One pastime I've been enjoying immensely is periodically checking the WildWatchCams with the Washington Department of Fish and Wildlife that lewlew blogged about. Bluebirds, osprey, bald eagles, herons, burrowing owls and barn owls...it's fascinating to watch their spring nesting habits.
The baby bluebirds gradually decreased in number from seven rather ugly hatchlings to three fluffy adorable chicks. At some point Monday morning, they fledged and disappeared from the camera's view. Unfortunately I missed the actual event; they were there when I checked up on them in the morning, and then a couple hours later there was only the empty nest. But it looks like someone's feathering the nest again, so I'll be keeping watch.

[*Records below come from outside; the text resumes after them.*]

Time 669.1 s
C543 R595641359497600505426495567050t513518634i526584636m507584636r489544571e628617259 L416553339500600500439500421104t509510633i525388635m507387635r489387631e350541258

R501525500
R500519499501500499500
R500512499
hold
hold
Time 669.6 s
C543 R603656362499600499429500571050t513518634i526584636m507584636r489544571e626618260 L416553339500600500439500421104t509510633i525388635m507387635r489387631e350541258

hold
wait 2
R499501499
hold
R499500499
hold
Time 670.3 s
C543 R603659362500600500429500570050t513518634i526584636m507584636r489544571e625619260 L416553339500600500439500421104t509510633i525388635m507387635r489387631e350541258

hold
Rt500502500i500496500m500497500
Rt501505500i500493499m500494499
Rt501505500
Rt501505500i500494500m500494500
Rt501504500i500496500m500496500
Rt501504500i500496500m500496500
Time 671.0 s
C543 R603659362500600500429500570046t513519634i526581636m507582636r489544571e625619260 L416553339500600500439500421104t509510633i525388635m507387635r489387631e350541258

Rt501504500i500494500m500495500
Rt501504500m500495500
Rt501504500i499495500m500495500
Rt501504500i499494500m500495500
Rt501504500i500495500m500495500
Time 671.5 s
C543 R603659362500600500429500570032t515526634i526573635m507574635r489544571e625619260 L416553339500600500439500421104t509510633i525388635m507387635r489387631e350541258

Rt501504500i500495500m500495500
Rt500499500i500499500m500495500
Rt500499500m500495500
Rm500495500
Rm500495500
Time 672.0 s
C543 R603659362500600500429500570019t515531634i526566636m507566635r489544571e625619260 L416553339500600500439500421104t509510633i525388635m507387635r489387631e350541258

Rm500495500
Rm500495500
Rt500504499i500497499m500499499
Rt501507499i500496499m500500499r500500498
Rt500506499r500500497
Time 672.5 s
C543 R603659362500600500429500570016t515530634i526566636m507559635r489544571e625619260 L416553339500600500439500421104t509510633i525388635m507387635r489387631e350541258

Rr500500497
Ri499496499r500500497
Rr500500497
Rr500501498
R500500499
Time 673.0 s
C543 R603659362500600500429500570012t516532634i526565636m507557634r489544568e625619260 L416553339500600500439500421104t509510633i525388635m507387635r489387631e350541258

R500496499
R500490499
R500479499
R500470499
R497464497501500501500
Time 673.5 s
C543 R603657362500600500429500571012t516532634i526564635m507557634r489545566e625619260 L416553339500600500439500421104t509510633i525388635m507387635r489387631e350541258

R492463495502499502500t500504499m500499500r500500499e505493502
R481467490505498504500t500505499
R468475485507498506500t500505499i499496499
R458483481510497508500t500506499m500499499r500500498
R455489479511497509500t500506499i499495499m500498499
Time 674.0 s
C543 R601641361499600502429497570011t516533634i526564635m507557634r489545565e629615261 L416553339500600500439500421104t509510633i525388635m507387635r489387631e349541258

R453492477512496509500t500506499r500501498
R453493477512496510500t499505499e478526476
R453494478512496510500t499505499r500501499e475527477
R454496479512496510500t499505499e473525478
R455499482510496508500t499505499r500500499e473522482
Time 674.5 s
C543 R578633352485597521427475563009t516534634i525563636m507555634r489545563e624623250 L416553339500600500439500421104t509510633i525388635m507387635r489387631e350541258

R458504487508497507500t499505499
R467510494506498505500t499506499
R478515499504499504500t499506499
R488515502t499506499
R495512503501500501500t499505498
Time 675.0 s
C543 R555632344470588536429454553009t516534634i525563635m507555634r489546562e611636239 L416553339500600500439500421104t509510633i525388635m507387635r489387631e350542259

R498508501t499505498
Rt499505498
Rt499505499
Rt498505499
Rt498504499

The barn owl nest failed. At first, whenever I checked on her during the day, she was setting on her eggs and sleeping. But during the final days before WDFW staff removed the infertile eggs and prepped the box for a new nest, she could be seen awake during daylight hours, preening herself in the nest box and ignoring her eggs. They're not sure why the nest failed--it could be either the male or the female--but there's a good chance she'll nest multiple times during the year. Some feathers have appeared in the new nesting material, so I'm hopeful she'll be back soon.
The osprey is still setting on eggs--she doesn't move much, and her mate can sometimes be seen coming and going from the nest for food. According to Wikipedia, hatching them takes about 5 weeks, and I have no idea when she started.
Both the bald eagle nests have chicks that appear to be doing well, and it gives me a thrill whenever I'm fortunate enough to catch a glimpse of both adults at their nest at the same time.
I was beginning to wonder if I'd ever see the burrowing owl. For two weeks or so, all I ever saw was the burrow entrance surrounded by grass. Then on Tuesday, an adult miraculously made an appearance outside the burrow...my first sighting. It didn't move much, so I had to wait for several refreshes to be sure of what I was seeing, but it definitely was an owl. Then, after a mere half day of marveling at finally having spotted one, I enjoyed the treat of seeing one of the downy, light-colored babies make sporadic appearances at the burrow entrance. Slightly smaller and much more mobile, it darted in, out, and around the burrow for some 15 minutes before disappearing again, but not before I captured a screen shot of it.
These cams perfectly punctuate my enjoyment of springtime in the Pacific Northwest. The sun peeks its head out and the weather becomes more mild and placid. The grass grows lush and thick in every field. Flowering trees and plants and burst forth in splendiferous displays of color. The tips of the evergreens are frosted with verdant, youthful new needles. And this year, the birds of prey appear to be eating well, given their frequent appearances both on the webcams and all along my morning and evening commute.
Nothing against Christmas, but this truly is the most wonderful time of the year.